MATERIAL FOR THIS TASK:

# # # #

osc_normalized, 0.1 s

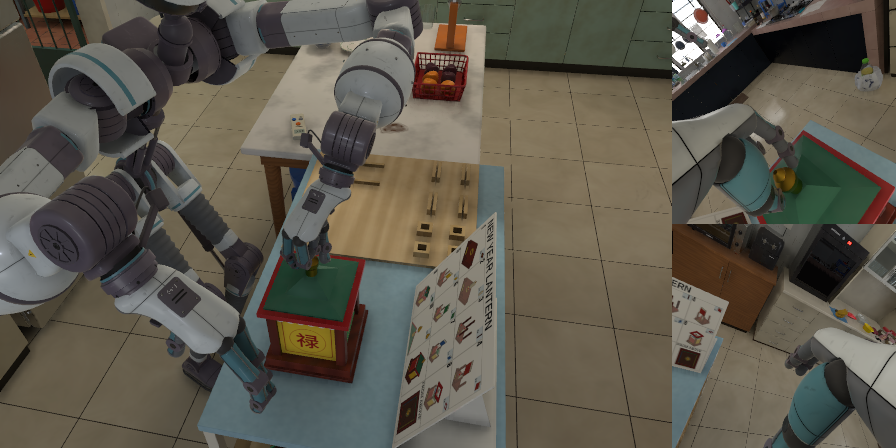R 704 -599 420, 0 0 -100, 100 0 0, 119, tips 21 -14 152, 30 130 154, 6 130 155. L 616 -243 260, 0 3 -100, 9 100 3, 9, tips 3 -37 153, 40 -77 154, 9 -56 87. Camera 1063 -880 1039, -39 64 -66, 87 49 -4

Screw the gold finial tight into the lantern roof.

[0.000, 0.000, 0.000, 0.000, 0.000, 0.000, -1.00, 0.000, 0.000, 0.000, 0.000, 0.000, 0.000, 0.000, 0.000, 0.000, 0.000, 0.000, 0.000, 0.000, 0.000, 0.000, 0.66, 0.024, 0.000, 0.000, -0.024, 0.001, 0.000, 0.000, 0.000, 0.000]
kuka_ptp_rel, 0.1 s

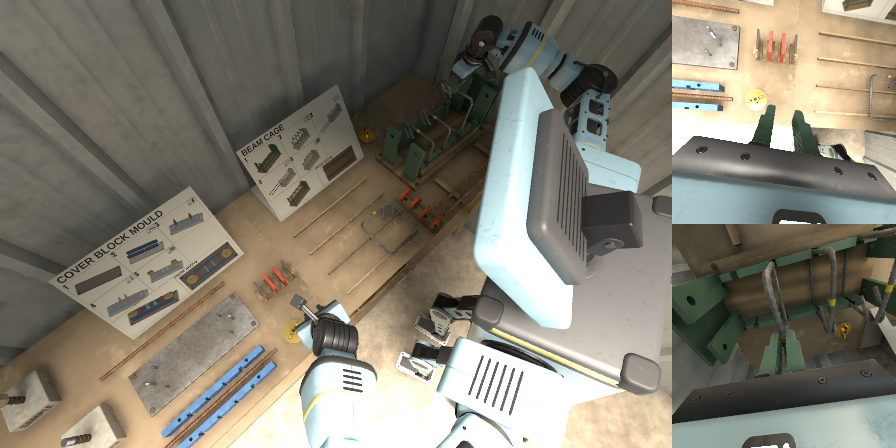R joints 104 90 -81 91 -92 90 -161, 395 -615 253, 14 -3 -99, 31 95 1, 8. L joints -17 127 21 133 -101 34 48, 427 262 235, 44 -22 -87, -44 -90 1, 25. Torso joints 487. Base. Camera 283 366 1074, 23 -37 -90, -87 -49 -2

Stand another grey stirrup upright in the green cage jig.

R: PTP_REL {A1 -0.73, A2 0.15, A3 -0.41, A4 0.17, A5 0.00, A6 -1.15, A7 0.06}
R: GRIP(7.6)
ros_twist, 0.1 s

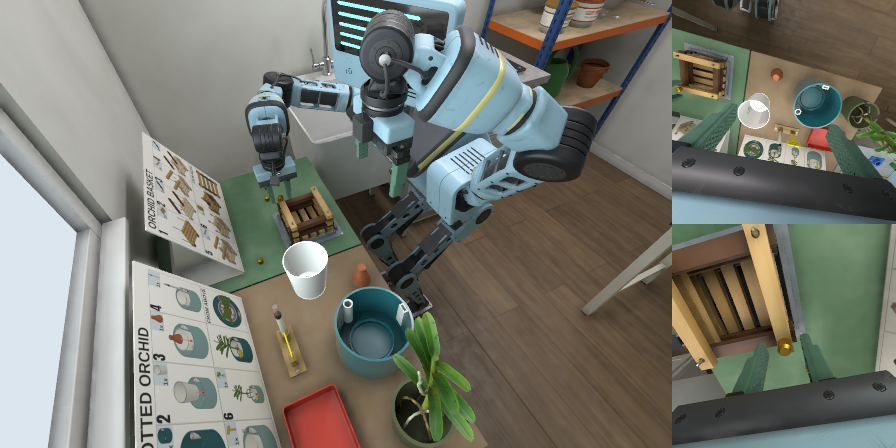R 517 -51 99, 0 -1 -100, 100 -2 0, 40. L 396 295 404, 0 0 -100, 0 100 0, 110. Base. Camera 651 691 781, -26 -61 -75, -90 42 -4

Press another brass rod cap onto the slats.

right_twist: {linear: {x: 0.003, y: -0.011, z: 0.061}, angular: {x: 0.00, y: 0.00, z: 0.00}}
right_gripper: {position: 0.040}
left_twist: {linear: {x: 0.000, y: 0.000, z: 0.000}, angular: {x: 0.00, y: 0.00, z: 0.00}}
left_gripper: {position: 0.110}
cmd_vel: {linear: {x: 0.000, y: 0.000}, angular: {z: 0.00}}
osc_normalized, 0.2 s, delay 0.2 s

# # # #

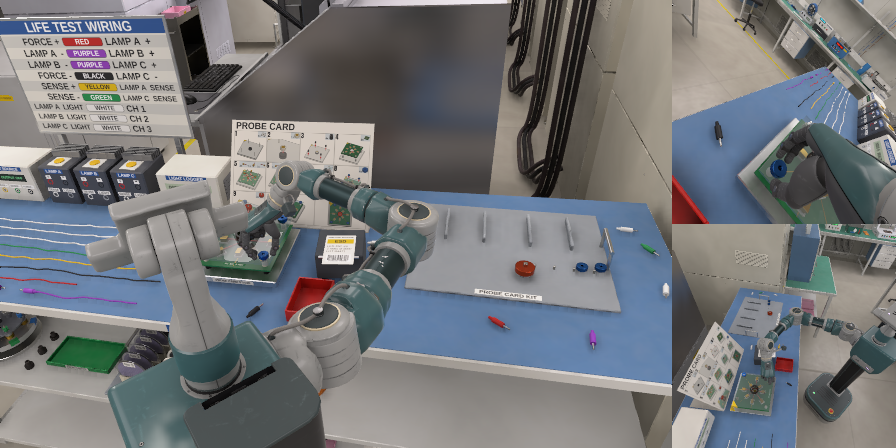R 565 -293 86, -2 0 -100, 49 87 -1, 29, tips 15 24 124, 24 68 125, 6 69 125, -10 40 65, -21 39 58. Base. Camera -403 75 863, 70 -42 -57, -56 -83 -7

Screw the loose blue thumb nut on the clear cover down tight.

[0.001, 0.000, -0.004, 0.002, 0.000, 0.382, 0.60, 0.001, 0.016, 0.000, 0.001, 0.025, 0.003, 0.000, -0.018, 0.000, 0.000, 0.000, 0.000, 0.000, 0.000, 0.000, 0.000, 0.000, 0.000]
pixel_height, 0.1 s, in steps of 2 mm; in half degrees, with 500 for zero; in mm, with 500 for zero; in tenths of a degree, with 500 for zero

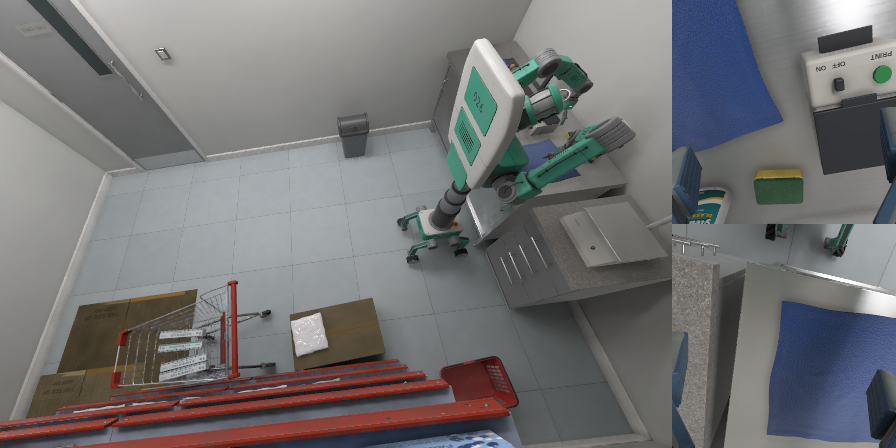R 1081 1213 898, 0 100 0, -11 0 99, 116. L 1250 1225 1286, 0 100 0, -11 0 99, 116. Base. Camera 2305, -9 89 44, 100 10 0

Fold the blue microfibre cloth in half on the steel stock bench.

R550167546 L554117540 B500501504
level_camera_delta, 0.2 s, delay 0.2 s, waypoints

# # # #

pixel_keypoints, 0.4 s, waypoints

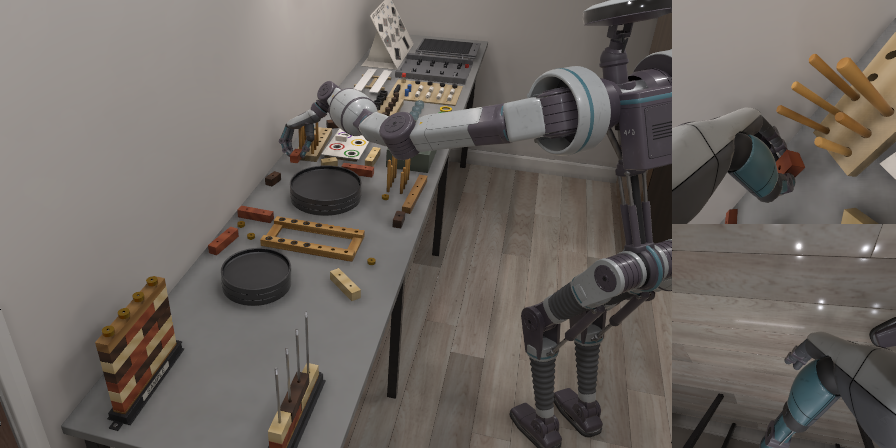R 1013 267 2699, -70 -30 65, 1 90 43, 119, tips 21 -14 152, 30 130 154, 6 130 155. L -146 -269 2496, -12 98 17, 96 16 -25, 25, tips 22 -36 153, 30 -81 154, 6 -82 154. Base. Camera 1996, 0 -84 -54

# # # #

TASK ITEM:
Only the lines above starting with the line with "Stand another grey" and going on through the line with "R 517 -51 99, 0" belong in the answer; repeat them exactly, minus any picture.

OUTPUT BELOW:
Stand another grey stirrup upright in the green cage jig.

R: PTP_REL {A1 -0.73, A2 0.15, A3 -0.41, A4 0.17, A5 0.00, A6 -1.15, A7 0.06}
R: GRIP(7.6)
ros_twist, 0.1 s

R 517 -51 99, 0 -1 -100, 100 -2 0, 40. L 396 295 404, 0 0 -100, 0 100 0, 110. Base. Camera 651 691 781, -26 -61 -75, -90 42 -4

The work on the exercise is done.